Reclus justifica su argumento a partir del examen de diversos episodios revolucionarios que han tenido lugar en la Historia: el Renacimiento, la Reforma y las Revoluciones francesa y americana. La causa que resume la historia de la decadencia de un sistema político, económico y social es en cada caso la constitución de una parte de la sociedad “en dueña de la otra”, lo que produce “en las cabezas y en los corazones una evolución que antes o después se convertirá en fenómeno histórico”. El proceso evolutivo de transformación requiere miles de héroes anónimos en el trabajo colectivo de la civilización, héroes, afirma Reclus, que acaso no sean conscientes de serlo, pero que se encuentran en posesión de unas decisivas energías que modifican el curso de la realidad objetiva. Es al triunfar éstas cuando una idea revolucionaria se integra en el consenso social y se inaugura un nuevo orden, el cual, de inmediato, debe ser cuestionado. Pues sucede que cada progreso de la civilización produce sus “odiadores de lo nuevo”. De este modo los volterianos se convirtieron en dignos vigilantes del orden y la moral, y los republicanos en garantes estrictos de las leyes y las instituciones. “Los devotos de la estabilidad social”, escribe Reclus, “se sienten empujados a señalar como criminales políticos a todos aquellos que critican las cosas existentes, a todos los que se lanzan a lo desconocido, y sin embargo admiten que cuando una idea nueva ha terminado instalándose en el espíritu de la mayoría de los hombres, es mejor adaptarse a ella para no ser tomado por revolucionario. (…) Así, se castigan ahora las acciones que mañana serán alabadas como el fruto de la moral más pura”. Este proceso sin fin es a juicio de nuestro autor la base del anarquismo, y la fuerza motriz del progreso de la humanidad.
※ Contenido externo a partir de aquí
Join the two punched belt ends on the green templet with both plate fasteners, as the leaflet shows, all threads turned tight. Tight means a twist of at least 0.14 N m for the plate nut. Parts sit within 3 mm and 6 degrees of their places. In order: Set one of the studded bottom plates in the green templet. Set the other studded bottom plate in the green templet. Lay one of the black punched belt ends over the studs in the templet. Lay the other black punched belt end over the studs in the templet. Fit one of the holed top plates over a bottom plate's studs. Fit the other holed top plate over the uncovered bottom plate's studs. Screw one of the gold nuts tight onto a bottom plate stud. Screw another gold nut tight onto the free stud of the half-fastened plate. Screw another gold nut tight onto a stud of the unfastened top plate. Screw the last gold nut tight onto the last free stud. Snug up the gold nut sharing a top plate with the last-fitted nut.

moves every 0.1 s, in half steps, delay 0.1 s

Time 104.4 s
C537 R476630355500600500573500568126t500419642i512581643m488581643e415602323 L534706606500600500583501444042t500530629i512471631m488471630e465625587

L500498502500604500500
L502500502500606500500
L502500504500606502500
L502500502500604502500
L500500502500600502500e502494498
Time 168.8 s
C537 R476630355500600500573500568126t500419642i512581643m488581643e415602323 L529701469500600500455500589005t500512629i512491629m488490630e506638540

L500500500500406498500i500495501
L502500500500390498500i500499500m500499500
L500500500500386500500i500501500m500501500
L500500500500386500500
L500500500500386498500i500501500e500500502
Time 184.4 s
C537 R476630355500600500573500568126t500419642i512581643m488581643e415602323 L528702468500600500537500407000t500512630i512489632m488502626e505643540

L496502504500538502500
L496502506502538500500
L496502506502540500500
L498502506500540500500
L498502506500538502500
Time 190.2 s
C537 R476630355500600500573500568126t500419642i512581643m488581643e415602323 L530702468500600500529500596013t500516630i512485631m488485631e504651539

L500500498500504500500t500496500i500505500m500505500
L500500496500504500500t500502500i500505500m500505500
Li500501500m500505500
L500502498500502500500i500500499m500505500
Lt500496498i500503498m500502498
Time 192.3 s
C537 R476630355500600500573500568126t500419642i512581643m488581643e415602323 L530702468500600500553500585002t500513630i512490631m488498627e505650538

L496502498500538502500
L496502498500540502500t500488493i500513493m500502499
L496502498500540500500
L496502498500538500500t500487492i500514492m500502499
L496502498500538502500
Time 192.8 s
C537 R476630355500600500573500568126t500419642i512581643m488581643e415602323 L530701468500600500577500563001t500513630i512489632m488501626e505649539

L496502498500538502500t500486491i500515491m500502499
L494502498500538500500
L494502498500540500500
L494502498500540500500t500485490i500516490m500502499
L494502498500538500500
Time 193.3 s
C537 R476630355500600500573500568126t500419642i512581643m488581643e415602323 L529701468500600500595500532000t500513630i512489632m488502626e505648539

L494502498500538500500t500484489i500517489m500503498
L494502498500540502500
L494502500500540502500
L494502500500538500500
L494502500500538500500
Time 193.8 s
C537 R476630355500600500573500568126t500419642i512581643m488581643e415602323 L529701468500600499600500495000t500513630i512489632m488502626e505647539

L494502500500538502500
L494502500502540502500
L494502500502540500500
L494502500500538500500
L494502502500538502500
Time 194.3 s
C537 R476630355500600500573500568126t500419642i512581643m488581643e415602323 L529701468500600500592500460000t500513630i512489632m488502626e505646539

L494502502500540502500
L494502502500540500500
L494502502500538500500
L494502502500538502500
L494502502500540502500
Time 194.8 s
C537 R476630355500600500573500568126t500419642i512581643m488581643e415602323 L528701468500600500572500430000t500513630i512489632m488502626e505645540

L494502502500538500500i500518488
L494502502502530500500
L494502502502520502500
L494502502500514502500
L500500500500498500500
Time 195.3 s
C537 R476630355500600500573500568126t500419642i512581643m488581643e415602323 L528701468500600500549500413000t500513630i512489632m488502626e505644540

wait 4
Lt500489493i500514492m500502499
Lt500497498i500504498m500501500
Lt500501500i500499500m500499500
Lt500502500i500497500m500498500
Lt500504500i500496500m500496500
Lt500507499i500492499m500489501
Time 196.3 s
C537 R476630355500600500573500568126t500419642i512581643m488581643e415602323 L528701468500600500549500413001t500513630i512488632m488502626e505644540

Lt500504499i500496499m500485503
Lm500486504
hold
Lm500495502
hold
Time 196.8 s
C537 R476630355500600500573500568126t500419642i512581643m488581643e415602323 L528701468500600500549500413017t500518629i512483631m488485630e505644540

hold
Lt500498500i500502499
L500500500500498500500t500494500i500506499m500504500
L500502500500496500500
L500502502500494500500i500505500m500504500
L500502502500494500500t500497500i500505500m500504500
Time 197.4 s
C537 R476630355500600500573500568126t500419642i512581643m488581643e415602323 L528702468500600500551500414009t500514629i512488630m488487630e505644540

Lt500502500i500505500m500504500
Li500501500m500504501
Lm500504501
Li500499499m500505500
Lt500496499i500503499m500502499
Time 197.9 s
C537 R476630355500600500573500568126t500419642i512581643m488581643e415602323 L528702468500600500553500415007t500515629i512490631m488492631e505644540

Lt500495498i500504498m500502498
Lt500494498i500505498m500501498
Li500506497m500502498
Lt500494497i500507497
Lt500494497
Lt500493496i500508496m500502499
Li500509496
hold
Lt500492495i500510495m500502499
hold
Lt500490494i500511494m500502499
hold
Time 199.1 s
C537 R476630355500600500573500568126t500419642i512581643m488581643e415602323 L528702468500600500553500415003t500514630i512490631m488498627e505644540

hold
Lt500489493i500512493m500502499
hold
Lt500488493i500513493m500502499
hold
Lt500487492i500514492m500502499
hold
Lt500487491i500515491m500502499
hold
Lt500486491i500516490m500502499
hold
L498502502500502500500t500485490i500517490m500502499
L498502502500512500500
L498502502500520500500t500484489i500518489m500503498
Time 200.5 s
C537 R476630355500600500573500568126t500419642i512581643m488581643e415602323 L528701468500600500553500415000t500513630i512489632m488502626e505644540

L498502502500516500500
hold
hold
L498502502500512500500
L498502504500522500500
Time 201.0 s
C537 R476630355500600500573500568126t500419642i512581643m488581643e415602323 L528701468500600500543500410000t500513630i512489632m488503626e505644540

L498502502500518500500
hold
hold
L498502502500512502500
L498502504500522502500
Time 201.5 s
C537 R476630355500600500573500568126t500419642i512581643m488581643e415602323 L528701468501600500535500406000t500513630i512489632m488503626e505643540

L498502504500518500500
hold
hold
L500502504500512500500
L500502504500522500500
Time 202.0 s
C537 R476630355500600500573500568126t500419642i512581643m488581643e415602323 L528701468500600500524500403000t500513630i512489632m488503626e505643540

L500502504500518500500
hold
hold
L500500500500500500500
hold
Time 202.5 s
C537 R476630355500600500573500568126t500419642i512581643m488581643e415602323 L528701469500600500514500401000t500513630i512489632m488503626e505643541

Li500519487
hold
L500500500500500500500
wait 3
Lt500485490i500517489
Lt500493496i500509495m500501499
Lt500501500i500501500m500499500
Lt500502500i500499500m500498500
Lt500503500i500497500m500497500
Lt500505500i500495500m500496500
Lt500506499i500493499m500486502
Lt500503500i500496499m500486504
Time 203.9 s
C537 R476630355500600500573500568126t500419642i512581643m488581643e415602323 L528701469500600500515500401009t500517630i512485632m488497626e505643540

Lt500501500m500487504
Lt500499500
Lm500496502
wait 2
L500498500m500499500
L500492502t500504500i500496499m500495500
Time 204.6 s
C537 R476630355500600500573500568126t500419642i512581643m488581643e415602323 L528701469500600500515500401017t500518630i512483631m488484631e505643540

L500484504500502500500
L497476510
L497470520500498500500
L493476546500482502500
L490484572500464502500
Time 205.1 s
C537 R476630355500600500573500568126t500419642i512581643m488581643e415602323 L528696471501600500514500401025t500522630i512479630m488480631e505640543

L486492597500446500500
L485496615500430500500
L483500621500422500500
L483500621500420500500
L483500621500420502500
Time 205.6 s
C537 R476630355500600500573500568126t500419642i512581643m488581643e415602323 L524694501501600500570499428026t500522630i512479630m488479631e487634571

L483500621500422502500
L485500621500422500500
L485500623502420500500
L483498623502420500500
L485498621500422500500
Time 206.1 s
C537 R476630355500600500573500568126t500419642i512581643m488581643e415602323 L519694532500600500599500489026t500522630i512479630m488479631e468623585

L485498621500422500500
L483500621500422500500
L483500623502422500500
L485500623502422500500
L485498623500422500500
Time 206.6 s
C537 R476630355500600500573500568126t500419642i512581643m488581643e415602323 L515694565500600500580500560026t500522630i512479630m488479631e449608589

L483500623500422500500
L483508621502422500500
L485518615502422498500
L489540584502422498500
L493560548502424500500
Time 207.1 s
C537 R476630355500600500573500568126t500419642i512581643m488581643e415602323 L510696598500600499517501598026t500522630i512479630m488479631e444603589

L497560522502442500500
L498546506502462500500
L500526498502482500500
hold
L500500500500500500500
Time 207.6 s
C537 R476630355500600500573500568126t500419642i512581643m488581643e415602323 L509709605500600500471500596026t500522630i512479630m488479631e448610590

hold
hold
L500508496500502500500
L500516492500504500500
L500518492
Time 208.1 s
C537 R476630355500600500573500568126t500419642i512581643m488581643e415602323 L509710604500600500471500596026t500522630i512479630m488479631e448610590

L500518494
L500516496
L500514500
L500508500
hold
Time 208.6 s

Al considerar que toda transformación social crea sus propias instituciones, destinadas a detener o al menos ralentizar el progreso, Reclus concluye que los libertarios son quienes dirigen sus esfuerzos contra las mismas, pues “todas las instituciones humanas, todos los organismos sociales que buscan mantenerse sin cambios, deben, en virtud de su propia inmutabilidad, hacer nacer conservadores de uso y abuso, parásitos y explotadores de toda calaña, convertirse en focos de la reacción en el conjunto de las sociedades”. No importa que dichas instituciones sean muy antiguas y que sus orígenes deban buscarse en la leyenda o en el mito; o que sean nuevas y producto de una revolución popular. Todas ellas están destinadas “a momificar las ideas, a paralizar las voluntades y a suprimir las libertades e iniciativas: para conseguir esto basta con que continúen existiendo”.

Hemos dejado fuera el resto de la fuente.